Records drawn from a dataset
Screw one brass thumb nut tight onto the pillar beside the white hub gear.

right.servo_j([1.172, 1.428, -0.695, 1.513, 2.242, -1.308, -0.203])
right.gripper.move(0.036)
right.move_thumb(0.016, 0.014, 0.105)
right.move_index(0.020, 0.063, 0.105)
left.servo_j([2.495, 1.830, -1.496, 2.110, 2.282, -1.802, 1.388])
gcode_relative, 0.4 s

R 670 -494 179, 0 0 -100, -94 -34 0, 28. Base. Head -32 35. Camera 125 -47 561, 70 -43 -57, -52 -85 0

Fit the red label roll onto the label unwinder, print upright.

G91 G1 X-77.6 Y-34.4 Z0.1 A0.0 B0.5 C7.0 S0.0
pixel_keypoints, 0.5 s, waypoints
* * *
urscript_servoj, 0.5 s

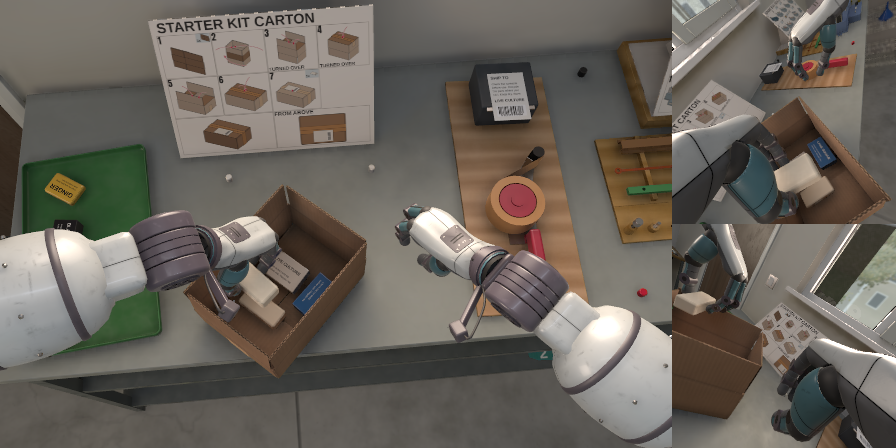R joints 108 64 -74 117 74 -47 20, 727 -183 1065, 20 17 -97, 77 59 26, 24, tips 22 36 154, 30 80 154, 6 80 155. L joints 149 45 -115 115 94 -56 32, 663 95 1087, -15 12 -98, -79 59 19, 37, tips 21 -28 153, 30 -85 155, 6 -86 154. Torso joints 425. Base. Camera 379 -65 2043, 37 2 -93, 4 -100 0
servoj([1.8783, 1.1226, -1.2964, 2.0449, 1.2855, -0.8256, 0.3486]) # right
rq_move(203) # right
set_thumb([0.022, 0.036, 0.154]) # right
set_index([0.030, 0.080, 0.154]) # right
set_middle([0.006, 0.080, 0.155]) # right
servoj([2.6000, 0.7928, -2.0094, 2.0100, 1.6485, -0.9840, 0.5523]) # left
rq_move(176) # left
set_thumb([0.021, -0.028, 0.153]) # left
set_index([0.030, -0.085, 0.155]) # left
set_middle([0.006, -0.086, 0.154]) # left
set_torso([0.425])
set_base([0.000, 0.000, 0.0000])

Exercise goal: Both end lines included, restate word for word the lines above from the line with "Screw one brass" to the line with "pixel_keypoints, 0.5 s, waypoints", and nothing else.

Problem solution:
Screw one brass thumb nut tight onto the pillar beside the white hub gear.

right.servo_j([1.172, 1.428, -0.695, 1.513, 2.242, -1.308, -0.203])
right.gripper.move(0.036)
right.move_thumb(0.016, 0.014, 0.105)
right.move_index(0.020, 0.063, 0.105)
left.servo_j([2.495, 1.830, -1.496, 2.110, 2.282, -1.802, 1.388])
gcode_relative, 0.4 s

R 670 -494 179, 0 0 -100, -94 -34 0, 28. Base. Head -32 35. Camera 125 -47 561, 70 -43 -57, -52 -85 0

Fit the red label roll onto the label unwinder, print upright.

G91 G1 X-77.6 Y-34.4 Z0.1 A0.0 B0.5 C7.0 S0.0
pixel_keypoints, 0.5 s, waypoints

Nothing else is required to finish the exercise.